Website: Bieler Tagblatt
Le «mythe Gilberte» revient en force durant la Seconde Guerre mondiale. À l’origine de cette renaissance, on trouve tout d’abord l’écrivain bâlois Rudolph Bolo Mäglin, représentant de la défense spirituelle de tendance gauche libérale. Ses recherches dans diverses régions de Suisse l’auraient amené à rencontrer de «vieux troupiers» qui lui auraient raconté, les yeux brillants, leur expérience de guerre à la frontière jurassienne, écrivit-il par la suite. Ces innombrables discussions lui auraient par ailleurs prouvé que «‹la petite Gilberte› demeurait plus vivante que jamais dans de touchants souvenirs».
Gilberte Montavon conversant avec un officier, vers 1915.
Gilberte Montavon conversant avec un officier, vers 1915. Musée national suisse
De tous ces récits, Mäglin forgea d’abord une pièce de théâtre intitulée Gilberte de Courgenay. Elle fut donnée pour la première fois le 24 août 1939 (soit une semaine avant le déclenchement de la Seconde Guerre mondiale) à la Schauspielhaus de Zurich. Les huit représentations programmées dans ce théâtre se jouèrent à guichet fermé. Suivirent 125 représentations au grand cinéma Corso de Zurich, 80 à Bâle, 50 à Saint-Gall et d’autres encore dans l’ensemble de la Suisse. Au total, la pièce fut jouée plus de 450 fois. Après ce triomphe, Mäglin recycla l’histoire de Gilberte – agrémentée d’une romance de son cru – dans un roman portant le même titre. Étant donnée la popularité du sujet, Dieu sait qu’une adaptation cinématographique ne constituait pas une opération très risquée. Et pourtant, Lazar Wechsler, producteur de la société Praesens Film, fit bel et bien preuve d’un certain courage en confiant la réalisation à Franz Schnyder, un Berthouard jusqu’ici connu seulement comme metteur en scène de théâtre.
Le rôle principal échut en outre à la jeune actrice Anne-Marie Blanc, qui n’avait à l’époque joué que dans L’Inspecteur Studer de Friedrich Glauser et dans Les Lettres d’amour de Gottfried Keller.

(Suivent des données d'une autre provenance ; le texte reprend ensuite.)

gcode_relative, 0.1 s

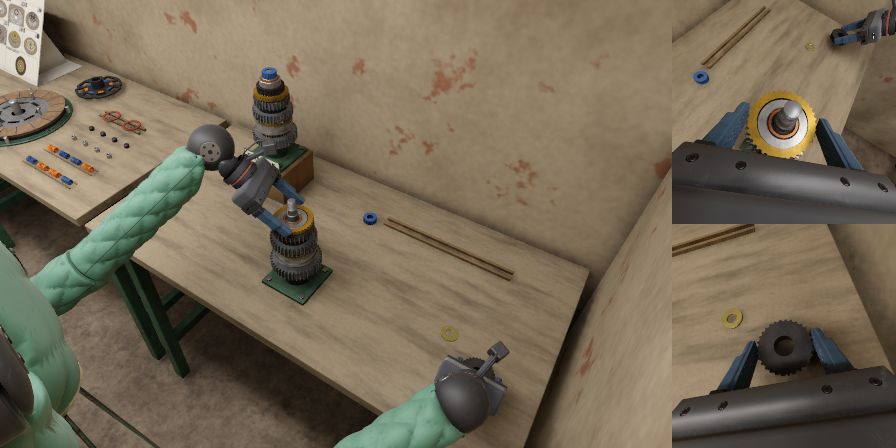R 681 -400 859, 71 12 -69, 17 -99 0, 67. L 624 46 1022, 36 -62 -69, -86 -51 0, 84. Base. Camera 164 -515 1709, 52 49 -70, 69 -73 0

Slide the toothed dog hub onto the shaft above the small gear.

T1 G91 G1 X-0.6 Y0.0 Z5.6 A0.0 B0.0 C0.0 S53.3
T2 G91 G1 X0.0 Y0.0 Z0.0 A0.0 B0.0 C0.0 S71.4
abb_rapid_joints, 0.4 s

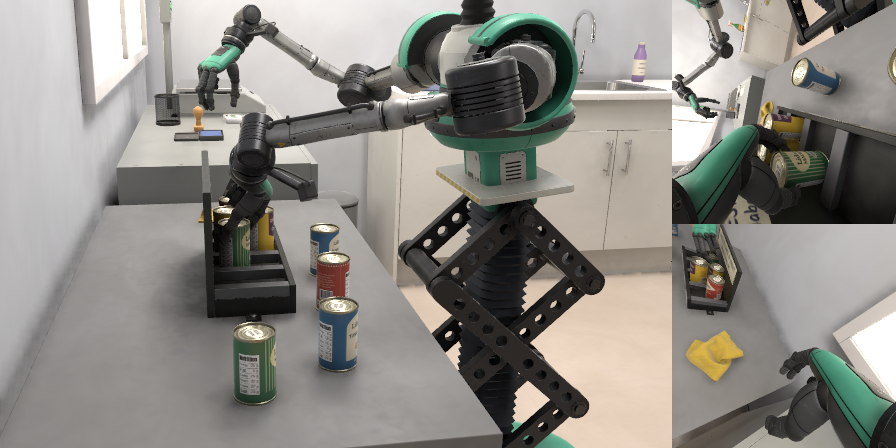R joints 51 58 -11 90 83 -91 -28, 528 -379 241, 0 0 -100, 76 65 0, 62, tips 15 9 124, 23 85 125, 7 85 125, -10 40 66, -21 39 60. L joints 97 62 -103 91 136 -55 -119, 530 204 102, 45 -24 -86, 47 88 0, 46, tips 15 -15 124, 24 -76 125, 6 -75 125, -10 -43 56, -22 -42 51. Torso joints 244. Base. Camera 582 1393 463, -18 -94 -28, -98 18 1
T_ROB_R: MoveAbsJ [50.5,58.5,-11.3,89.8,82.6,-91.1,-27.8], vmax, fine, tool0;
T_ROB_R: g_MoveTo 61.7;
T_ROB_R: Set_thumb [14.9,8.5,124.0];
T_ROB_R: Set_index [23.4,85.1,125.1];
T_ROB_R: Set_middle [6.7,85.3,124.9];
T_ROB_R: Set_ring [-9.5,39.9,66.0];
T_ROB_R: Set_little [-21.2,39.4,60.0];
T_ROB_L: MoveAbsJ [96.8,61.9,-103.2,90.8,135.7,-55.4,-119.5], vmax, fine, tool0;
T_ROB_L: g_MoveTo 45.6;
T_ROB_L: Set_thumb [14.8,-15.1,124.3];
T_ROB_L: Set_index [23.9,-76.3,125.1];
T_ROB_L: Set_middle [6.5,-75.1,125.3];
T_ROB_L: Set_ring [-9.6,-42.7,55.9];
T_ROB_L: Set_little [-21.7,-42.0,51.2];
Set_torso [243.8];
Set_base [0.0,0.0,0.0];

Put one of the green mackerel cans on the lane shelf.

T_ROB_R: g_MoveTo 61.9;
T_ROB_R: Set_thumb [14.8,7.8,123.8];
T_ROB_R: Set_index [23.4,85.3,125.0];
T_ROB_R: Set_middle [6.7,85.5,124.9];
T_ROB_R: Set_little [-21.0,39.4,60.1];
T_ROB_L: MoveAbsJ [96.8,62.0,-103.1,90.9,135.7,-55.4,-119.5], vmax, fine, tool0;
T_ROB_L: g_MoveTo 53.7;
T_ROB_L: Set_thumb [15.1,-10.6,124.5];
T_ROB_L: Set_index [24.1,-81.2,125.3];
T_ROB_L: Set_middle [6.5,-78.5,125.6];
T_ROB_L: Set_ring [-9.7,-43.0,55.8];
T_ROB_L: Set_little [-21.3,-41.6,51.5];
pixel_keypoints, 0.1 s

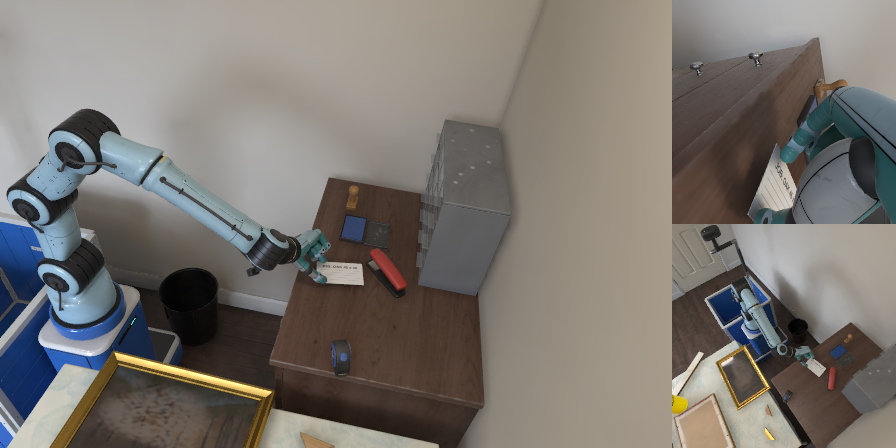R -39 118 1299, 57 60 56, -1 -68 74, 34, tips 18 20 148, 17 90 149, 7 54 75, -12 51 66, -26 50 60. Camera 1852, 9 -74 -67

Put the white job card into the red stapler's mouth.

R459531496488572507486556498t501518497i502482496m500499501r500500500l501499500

Il faut cependant préciser, comme elle le raconta un jour, qu’elle n’était au départ pas pressentie pour incarner le rôle-titre, mais celui, secondaire, de Tilly, et qu’elle avait dû apprendre en plus celui de Gilberte. Quoi qu’il en soit, c’est le plus souvent sous ses traits que l’on se représente aujourd’hui Gilberte, alors que le visage et la personnalité de son modèle sont quasiment tombés dans l’oubli.
La véritable Gilberte Montavon, sur un cliché de 1915.
La véritable Gilberte Montavon, sur un cliché de 1915. notrehistoire.ch
Gilberte de Courgenay est interprétée par Anne-Marie Blanc dans le film éponyme.
Gilberte de Courgenay est interprétée par Anne-Marie Blanc dans le film éponyme. Musée national suisse
Synopsis: en 1915, une compagnie de Suisse alémanique s’installe à Courgenay. Soldats et officiers tombent rapidement sous le charme de la jolie et serviable Gilberte. Un ordre imposant à la compagnie de passer Noël à Courgenay suscite une vive indignation. La tristesse du canonnier Peter Hasler (Erwin Kohlund) est particulièrement grande: il est amoureux de Tilly, la fille du riche hôtelier Friedrich Odermatt (Heintich Gretler). Il lui écrit des lettres d’amour qui restent sans réponse, car le père de sa dulcinée, jugeant cette relation inconvenante, intercepte les missives. Gilberte tente de consoler Hasler et de lui remonter le moral. Entre les deux jeunes gens, c’est le début d’une chaste histoire d’amour. Lorsque Tilly a vent des agissements de son père, elle se rend immédiatement à Courgenay. Elle débarque au beau milieu de la fête de Noël, au moment où Hasler entonne la chanson qu’il a composée en l’honneur de Gilberte. Tilly perçoit l’existence de sentiments entre son aimé et la jeune serveuse. Elle est désespérée. Mais Gilberte, pleine d’abnégation, renonce à Hasler. Lorsque la troupe lève le camp, elle est à sa fenêtre, les yeux embués de larmes.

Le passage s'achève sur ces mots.